Terry Crews has been a big voice for the #MeToo movement. Terry was assaulted at a party by an agent at William Morris Endeavor. On the advice of his wife, Rebecca King-Crews, Terry refrained from physically confronting his assaulter and instead, spent the next year pursuing the matter legally and through the press. Obviously, the ordeal was taxing on Terry and his family, but he knew he had to do it that way because Terry knows too well what happens when the alpha male mentality takes over. Terry spoke at the Teen Vogue Summit about his past of toxic masculinity, how he’s learned to listen to the advice of others as well as the importance of apologizing.
Terry Crews opened up on Saturday about why he decided to reveal his molestation during the #MeToo movement last year and how he insisted on accountability for his alleged attacker.
At the “Man Up: Unpacking Masculinity” panel at the Teen Vogue Summit in Playa Vista, the actor spoke about toxic masculinity and why he needed to hold WME agent Adam Venit accountable after he allegedly molested Crews in 2016 by squeezing his genitals at a party.

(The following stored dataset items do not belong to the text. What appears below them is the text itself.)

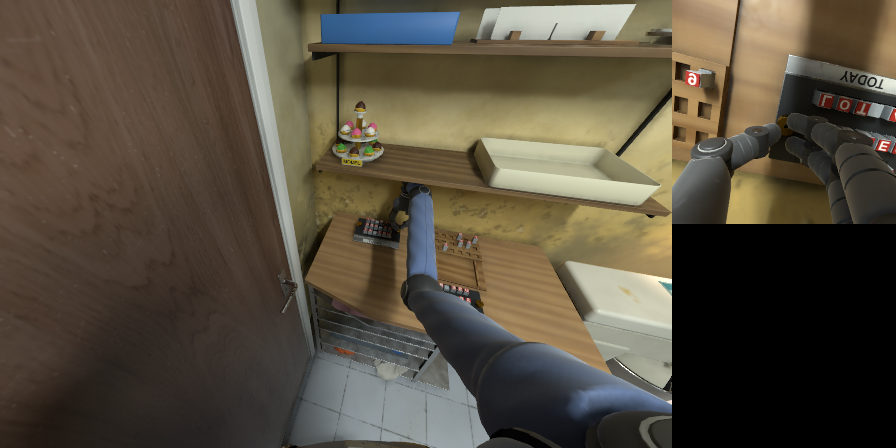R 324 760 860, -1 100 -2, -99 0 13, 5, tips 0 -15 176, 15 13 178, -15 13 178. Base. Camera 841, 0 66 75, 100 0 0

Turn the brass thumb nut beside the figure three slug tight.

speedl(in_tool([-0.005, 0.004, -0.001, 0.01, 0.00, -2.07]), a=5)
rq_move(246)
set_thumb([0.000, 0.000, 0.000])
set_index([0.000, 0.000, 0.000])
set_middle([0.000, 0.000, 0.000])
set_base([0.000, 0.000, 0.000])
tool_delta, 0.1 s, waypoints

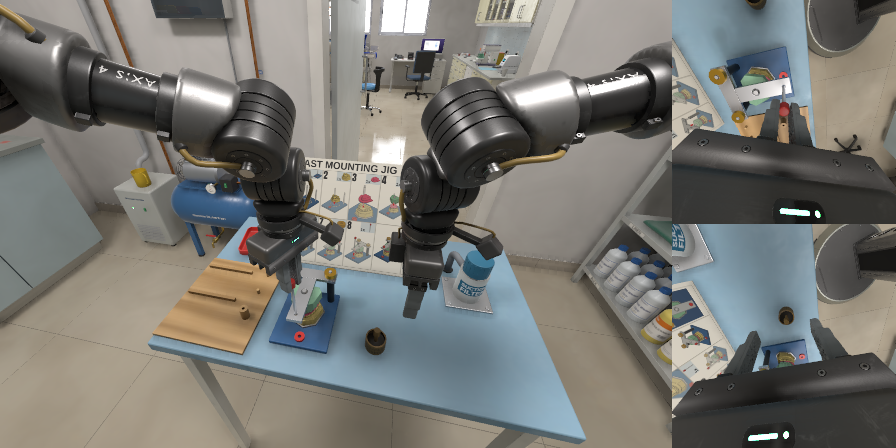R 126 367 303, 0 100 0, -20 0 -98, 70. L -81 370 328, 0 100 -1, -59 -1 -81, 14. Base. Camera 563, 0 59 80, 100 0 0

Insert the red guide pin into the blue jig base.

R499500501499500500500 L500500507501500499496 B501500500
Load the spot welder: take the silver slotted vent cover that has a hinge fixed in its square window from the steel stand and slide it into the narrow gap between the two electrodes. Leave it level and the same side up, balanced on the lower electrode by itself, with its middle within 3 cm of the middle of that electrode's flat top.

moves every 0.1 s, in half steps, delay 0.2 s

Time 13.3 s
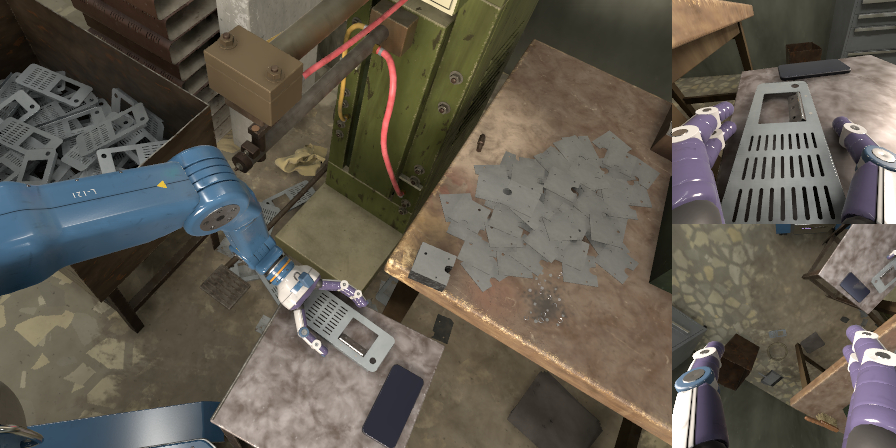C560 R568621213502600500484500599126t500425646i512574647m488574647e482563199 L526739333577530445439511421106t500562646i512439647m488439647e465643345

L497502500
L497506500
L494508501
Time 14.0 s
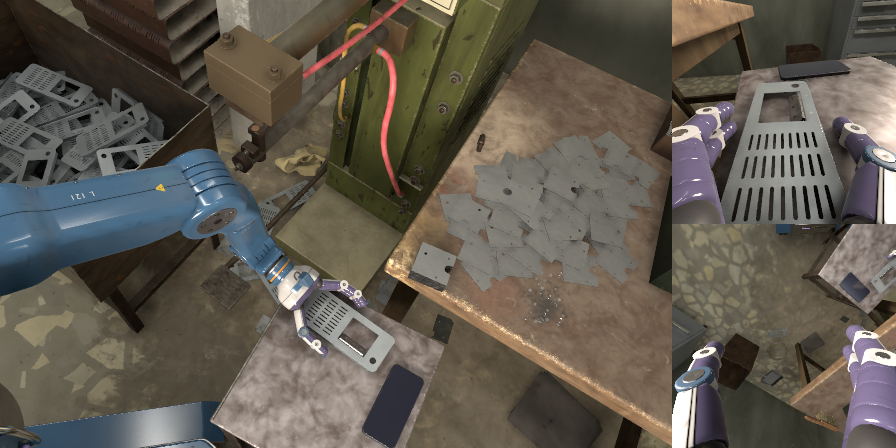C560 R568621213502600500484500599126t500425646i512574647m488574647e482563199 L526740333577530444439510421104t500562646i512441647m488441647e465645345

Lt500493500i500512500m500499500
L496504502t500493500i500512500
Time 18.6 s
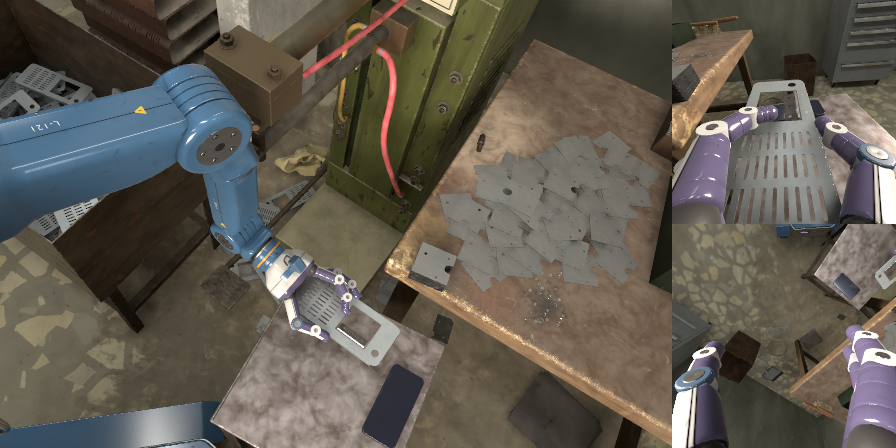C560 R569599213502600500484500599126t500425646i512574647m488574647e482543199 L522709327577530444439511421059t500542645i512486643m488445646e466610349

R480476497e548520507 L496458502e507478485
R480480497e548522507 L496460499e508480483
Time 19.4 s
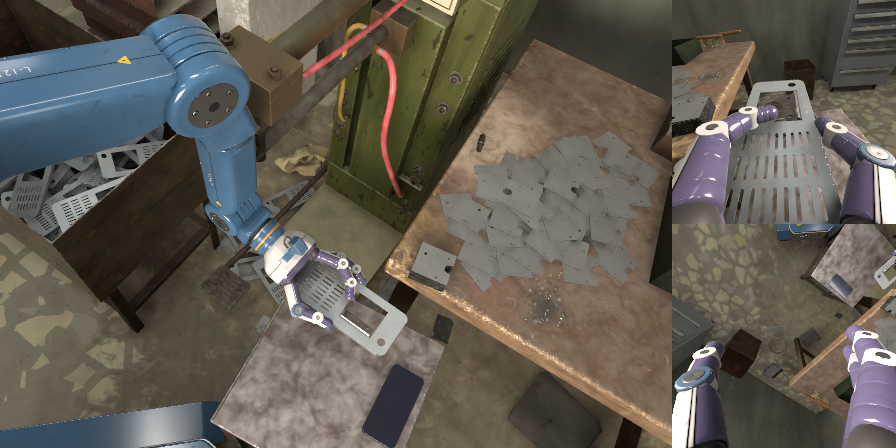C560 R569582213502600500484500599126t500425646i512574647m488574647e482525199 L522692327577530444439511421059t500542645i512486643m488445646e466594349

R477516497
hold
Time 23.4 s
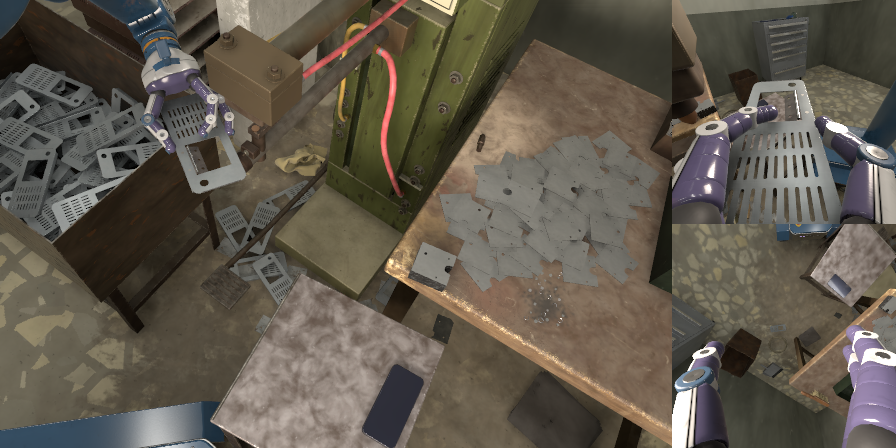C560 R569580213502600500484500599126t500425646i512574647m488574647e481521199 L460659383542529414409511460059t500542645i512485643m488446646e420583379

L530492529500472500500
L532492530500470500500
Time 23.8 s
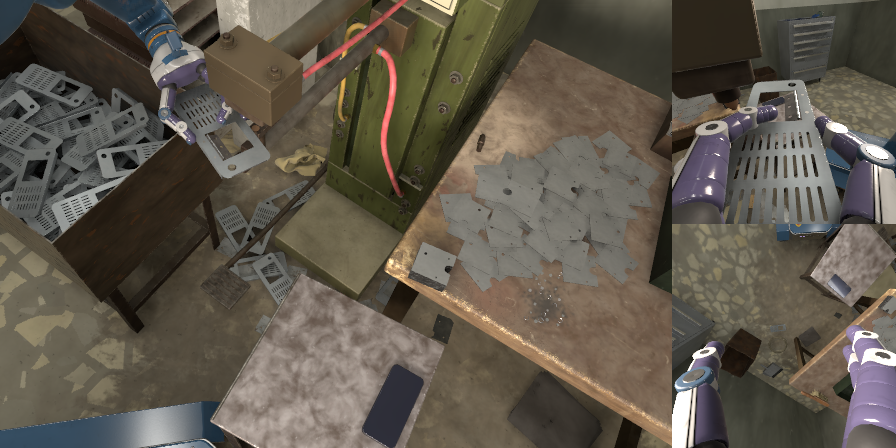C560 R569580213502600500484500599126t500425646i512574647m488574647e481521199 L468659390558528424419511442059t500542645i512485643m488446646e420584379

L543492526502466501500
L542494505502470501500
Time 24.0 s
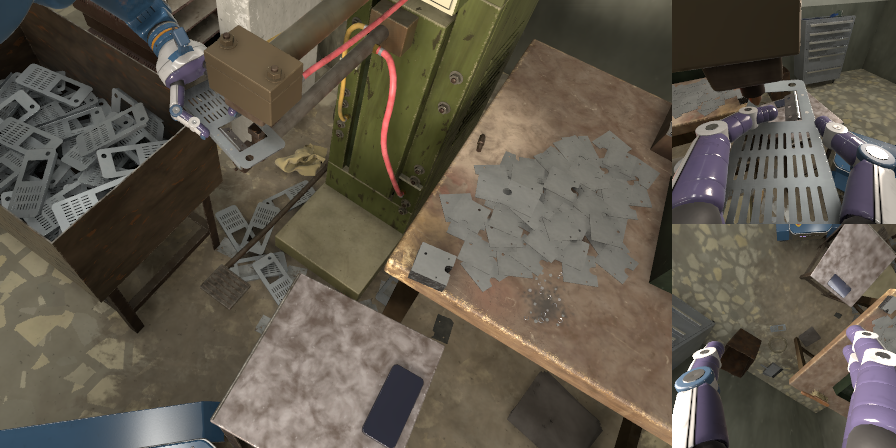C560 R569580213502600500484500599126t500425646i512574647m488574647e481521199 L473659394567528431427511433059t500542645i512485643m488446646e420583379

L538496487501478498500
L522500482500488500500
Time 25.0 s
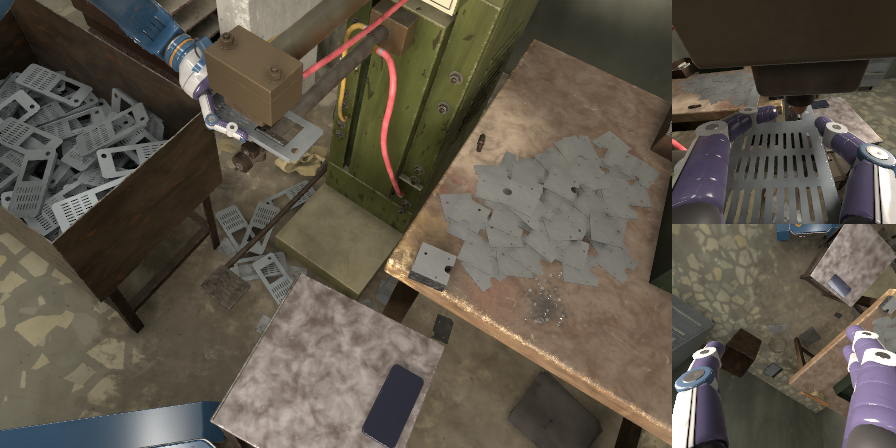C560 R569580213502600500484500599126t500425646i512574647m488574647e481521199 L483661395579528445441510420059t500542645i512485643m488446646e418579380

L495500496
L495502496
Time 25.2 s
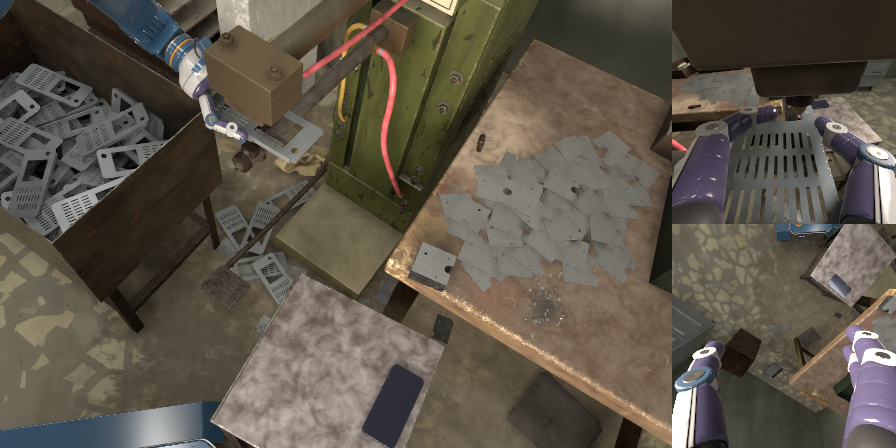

“I think as men, what we need to do is to say, ‘We’re sorry.’ Then we need to concede, and then we need to be accountable,” Crews said. “The person who molested me in 2016, I had already forgiven him. That wasn’t the point. The point was like, ‘Wait, wait, you’re telling me you can just do it? You’re telling me, wait, it’s okay? You’re not going to do anything?’ He’s like, ‘No, I said I was sorry.’ I said, ‘But you’re not going to correct this? I’m giving you guys millions of dollars and you’re going to sit here and say, ‘Well, Terry, you’re less of a human being right now. Just a little bit less. Just say it.’ I’m, like, ‘I’m not saying that.’”
“It can’t go unsaid that the inspiration every step of the way was started by the women who came forward first,” Crews added.
The Brooklyn Nine-Nine actor said he was indoctrinated into toxic masculinity throughout his career in the NFL and in entertainment, so he also had to hold himself accountable.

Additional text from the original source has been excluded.